In our case, due to the large large number of CTNS gene exons, we used the next generation sequencing to carry out a molecular diagnosis of cystinosis disease in this family. Furthermore, cystinosis disease is due to biallelic pathogenic mutation, so even a large deletion can also be suspect by this technology.

Effectively, the analysis of our patient (V-3; Fig. 1), identified a deletion spanning exons 4 and 5 of CTNS gene ((a); Fig. 2). We confirmed this mutation [c.(61 + 1_62–1)_(225 + 1_226–1), NM_004937.3] by RT-PCR ((c); Fig. 2) and cDNA Sanger sequencing ((b); Fig. 2).
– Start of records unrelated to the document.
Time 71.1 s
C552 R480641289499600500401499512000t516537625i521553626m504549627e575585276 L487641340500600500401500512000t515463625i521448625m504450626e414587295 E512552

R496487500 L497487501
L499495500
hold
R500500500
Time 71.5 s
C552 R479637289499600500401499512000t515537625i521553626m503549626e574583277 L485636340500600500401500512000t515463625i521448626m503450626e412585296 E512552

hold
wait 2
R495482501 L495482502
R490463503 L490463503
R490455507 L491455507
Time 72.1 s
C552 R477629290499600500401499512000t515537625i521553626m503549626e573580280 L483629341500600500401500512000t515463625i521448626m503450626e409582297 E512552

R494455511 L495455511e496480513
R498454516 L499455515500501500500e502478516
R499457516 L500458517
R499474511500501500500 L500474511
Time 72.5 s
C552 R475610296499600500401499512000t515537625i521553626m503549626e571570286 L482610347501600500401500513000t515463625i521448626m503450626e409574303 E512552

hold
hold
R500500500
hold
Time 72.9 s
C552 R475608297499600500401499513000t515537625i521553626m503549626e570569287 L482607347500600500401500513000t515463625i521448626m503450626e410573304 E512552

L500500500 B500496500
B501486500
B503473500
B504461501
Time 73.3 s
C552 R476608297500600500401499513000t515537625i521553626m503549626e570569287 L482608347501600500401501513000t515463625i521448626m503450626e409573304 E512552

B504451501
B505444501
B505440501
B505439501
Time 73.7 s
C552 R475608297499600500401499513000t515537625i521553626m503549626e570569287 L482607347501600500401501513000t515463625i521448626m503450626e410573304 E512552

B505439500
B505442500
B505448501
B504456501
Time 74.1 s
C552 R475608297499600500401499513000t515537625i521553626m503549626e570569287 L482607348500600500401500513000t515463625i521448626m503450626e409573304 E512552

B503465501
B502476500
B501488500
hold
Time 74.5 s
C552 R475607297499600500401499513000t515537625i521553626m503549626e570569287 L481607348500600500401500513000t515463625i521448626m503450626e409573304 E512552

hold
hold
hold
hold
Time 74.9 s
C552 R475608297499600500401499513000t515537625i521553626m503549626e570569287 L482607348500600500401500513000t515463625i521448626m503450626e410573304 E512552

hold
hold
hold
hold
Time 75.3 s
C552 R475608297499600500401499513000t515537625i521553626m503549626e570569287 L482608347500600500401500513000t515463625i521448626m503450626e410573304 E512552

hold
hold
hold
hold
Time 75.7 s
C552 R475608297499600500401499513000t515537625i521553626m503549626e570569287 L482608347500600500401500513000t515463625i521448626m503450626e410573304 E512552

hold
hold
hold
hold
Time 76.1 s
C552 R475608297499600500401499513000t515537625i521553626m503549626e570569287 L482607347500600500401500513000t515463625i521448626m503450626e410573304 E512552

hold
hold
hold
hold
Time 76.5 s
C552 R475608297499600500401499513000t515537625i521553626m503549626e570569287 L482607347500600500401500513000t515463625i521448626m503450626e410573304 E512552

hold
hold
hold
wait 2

This deletion leads to a short mRNA, resulting in a frameshift and truncated version of CTNS protein (Fig. 3), and was already reported as pathogenic [11]. That explains the childhood-onset and the severe form of our patient’s phenotype. Therefore, we conclude that this allele variant should be classified as pathogenic and there is no need to screen it in a healthy control.

Fig. 3
figure 3

Schematic representation of the Exon 4 and 5 deletion of CTNS gene and their consequence in cDNA of this region of the gene. (In the chapter “Discussion”)

Full size image

Next generation sequencing technology has helped us to obtain a more rapidly, and more accurate diagnosis. NGS is potentially allowing for more efficient genetic counseling, premarital targeted testing in the couple at risk, and did helped us to predict the exact risk of this familial disease in this couple’s offspring; therefore, we were able in this case to reassure the couple about the risk of cystinosis in their descendent. However, the couple remains at risk for other recessive diseases due to the inbreeding.

Conclusions

Here we reported one of the major applications of next generation sequencing. These tests become more accessible and faster, it would be more cost-benefit for patients and their families. Our perspective is to create a screening test for the most common autosomal recessive disease in our population, as a health public strategy in order to reduce the prevalence of these diseases.